Sunday, 8 March 2009

The good and bad of genome viewers

Back before the human genome was fully sequenced and NCBI, UCSC and Ensembl started working on visualization, it made a lot of sense to go for linear representations and use tracks for annotation. After all: chromosomes are linear. Using different tracks to show different types of annotation is the next logical step.

But there is not just one human genome on earth; according to Wikipedia there's about 6.76 billion copies as of March 2009. So instead of talking about "the human genome" in those browsers, we talk about "the reference genome". Each person on earth is different, and so is each human genome. (That putting the reasoning on its head, but never mind).

Differences between humans such as SNPs and microsatellites can still be shown in the track-based browsers.

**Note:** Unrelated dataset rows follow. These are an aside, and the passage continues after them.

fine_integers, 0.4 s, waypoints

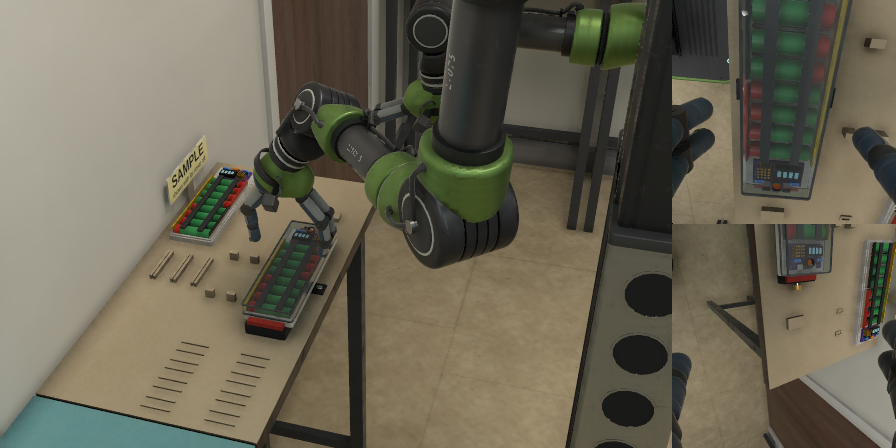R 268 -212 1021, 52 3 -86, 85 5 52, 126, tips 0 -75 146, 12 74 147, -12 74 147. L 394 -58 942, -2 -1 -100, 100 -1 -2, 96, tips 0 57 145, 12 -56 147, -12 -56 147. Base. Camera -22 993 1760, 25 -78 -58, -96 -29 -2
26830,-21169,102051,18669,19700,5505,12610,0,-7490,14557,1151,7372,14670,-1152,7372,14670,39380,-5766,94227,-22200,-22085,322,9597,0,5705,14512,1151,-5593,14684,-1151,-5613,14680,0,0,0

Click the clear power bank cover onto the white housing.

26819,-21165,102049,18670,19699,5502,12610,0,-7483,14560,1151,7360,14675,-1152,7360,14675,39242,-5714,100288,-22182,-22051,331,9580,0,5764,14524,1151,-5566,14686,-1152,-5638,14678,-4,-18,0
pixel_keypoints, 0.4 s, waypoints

Things get more difficult when you're looking at structural variation. Structural variation messes up the backbone of the linear genome browser: you can't show differences between individuals in one straight line. Suppose you want to investigate a copy-number variation (CNV) and consult UCSC. You'd find tracks such as this:

Although this does give you quite some information on the CNV in question, it's not an adequate representation of what the different alleles actually look like. It also highlights another issue: the concept of "the reference genome". As more and more genomes are getting sequenced, is the one that was picked first the best for visualization and indeed, the reference? To be able to handle the different MHC haplotypes in Ensembl, for example, the database contains a table called "assembly_exceptions" that contains the alternative assemblies for each haplotype.

I believe that further down the line (although it might be quite a while) we might need to forget the whole notion of a reference genome. Two options come to mind. First of all, we could create an artificial reference that contains all sequence and let each real sequence we want to look at well, reference, that artificial assembly. That would mean that the different MHC haplotypes for example would all be in the same sequence. Similarly, copy-number variants containing let's say 3 to 8 copies would include all 8 in the mock-assembly. Unfortunately this still cannot cover structural variation like inter-chromosomal translocations. We can't build a single artificial assembly that would incorporate those. So here's the alternative: deBruijn graphs. Instead of creating a single linear representation of a reference, just let's not. We could use building blocks to build up each individual. Take a look at this picture:

Suppose that each block is a part of a chromosome and the red and blue lines represent the path to follow to build up the chromosome for a particular individual. In this picture the red individual misses a part of that chromosome that is present in the blue individual, and another part is inverted. Notice that we don't make any (arbitrary) decision on what is the reference sequence. By dragging the blocks we can either place all red connections on one line or all blue ones, making them look like a reference.

If we'd then add annotations to this picture like genes, we'd be able to display fusion genes. Suppose that the densely-striped block is on chromosome 7 in the red individual but on chromosome 12 in the blue one. If there's a gene on the right breakpoints we end up with a fusion gene.

Time permitting I'm going to investigate how useful this will be in projects like CNVs in the 1000genomes project.